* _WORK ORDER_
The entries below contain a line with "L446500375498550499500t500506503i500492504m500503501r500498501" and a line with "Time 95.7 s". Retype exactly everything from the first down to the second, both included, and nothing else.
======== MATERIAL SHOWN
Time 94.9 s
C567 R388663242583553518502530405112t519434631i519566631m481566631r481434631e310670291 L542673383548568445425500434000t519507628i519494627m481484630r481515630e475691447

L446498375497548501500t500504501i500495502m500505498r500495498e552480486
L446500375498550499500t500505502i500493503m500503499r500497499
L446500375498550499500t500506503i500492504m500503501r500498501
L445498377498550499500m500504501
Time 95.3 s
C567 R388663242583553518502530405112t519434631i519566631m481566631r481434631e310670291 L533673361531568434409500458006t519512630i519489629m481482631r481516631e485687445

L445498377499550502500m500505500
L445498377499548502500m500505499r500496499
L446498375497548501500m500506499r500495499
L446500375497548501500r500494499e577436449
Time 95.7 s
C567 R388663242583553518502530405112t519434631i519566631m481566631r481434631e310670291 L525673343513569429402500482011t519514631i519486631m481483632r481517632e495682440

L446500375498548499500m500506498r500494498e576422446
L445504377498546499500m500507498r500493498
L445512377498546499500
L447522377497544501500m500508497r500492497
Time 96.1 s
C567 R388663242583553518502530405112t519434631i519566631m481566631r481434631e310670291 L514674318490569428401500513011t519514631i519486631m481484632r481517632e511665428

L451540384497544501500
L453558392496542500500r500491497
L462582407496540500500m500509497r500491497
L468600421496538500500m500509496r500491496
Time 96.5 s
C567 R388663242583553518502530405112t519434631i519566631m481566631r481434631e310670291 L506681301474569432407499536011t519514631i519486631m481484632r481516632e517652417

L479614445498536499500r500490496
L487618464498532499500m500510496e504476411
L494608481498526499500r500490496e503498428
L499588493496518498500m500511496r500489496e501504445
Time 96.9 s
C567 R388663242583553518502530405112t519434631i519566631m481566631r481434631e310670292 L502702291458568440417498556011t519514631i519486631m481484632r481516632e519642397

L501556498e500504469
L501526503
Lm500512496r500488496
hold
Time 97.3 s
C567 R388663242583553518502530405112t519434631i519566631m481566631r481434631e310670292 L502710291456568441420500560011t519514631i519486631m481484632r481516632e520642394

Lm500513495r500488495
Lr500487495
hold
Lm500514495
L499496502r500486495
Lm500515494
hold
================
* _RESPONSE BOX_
L446500375498550499500t500506503i500492504m500503501r500498501
L445498377498550499500m500504501
Time 95.3 s
C567 R388663242583553518502530405112t519434631i519566631m481566631r481434631e310670291 L533673361531568434409500458006t519512630i519489629m481482631r481516631e485687445

L445498377499550502500m500505500
L445498377499548502500m500505499r500496499
L446498375497548501500m500506499r500495499
L446500375497548501500r500494499e577436449
Time 95.7 s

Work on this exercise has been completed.